New lung cancer screening guidelines expand who should get tested annually

Only a fraction of people at high risk for lung cancer are getting screened for the disease even though it kills more in the United States than breast, colorectal and prostate cancers combined. New American Cancer Society guidelines will allow millions more to become eligible for regular scans that can detect tumors early enough to save lives.

With one important exception, the new guidelines echo existing recommendations from the highly influential U.S. Preventive Services Task Force.

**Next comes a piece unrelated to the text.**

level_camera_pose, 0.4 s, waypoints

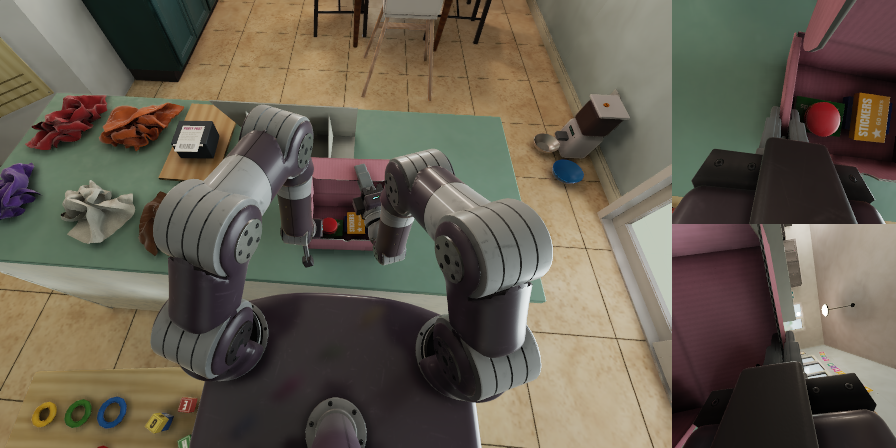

In 2021, the panel said people ages 50 to 80 who had smoked at least 20 “pack years” and were either still smoking or had quit within the last 15 years should be tested annually with low-dose CT scan, a type of X-ray.

According to the new guidance released Wednesday, even heavy smokers who quit 15 years ago or more should get the yearly scans.

Experts say the previous guidance was based on a flawed premise: the longer it had been since a person had given up smoking, the lower the risk for cancer.

A careful look at the data on who was diagnosed with lung cancer revealed that the risk of cancer rose as people aged, even among those who had given up smoking 15 or more years, said Dr. William Dahut, chief scientific officer of the American Cancer Society and one of the authors of the guidelines.

While the lungs of ex-smokers might have become a little better initially, that effect wasn’t lasting, he said. 

“People developed a false sense of security,” which may have contributed to the “abysmally low” rates of screening, Dahut said. 

A 2022 report from the American Lung Association indicated that only 5.8% of Americans had been screened for lung cancer and that in some states, rates were as low as 1%. 

“Compare this with mammography, which about two-thirds of women get when they hit a certain age,” he said.

Is lung cancer screening worth it?

Under previous guidelines, 14.3 million people in the U.S. would be eligible for screening. The new recommendation will include an additional 5 million people, Dahut said.

The prognosis for people whose cancers are caught late is grim. The overall five-year survival rate for lung cancers diagnosed between 2012 and 2018 was 23%, the guideline authors note. 

More than 80% of people whose lung cancer was caught early through screening were still alive after 20 years, according to research from  the Icahn School of Medicine at Mount Sinai in New York, presented at the Radiological Society of North America meeting last year. According to the cancer society’s estimates, there will be 238,340 new cases of lung cancer and 127,070 deaths from the disease this year.

Lung cancer is so deadly because most people aren’t diagnosed until a very late stage. Many smokers and former smokers don’t realize that a simple low-dose CT scan can catch lung cancers early enough to save their lives. Even among primary care physicians, who would be the ones to order up the tests, “there’s confusion,” Dahut said.  

In general, Medicare and commercial insurance companies pay for tests that the task force recommends. However, it may take some time for insurance to cover the additional people included in the new guidelines, Dahut suggested.

Dr. Chi-Fu Jeffrey Yang, a thoracic surgeon at the Massachusetts General Hospital in Boston, has done informal surveys to get a better idea of why people might not be getting screened. 

“We asked people if they had heard about it. Nobody had,” he said. “But everybody had heard about mammograms for breast cancer, colonoscopies for colorectal cancer, and Pap smears for cervical cancer.”

The current low rates of screening are “a national tragedy,” said Dr. David Yankelevitz, director of the lung biopsy service at the Icahn School of Medicine. “This should be our greatest weapon against cancer by far. That such a small percentage are being screened is pretty frightening and a major failure”

He would like to see screening criteria broadened even further, especially for women, Black people and Native Americans. Research has shown these groups are more vulnerable to developing lung cancer either at lower exposures or younger.

“They have a higher risk at lower ages and lower pack years,” Yankelevitz said.

The change in screening guidelines to include people who quit long ago is “huge,” said Dr. Panagis Galiatsatos, director of the Tobacco Treatment and Cancer Screening Clinic at Johns Hopkins Medicine in Baltimore.

“People in their 40s and 50s who smoked two packs of cigarettes a day when they were in their teens and young adulthood often don’t think of themselves as smokers,” he said. “But they need to get scanned.”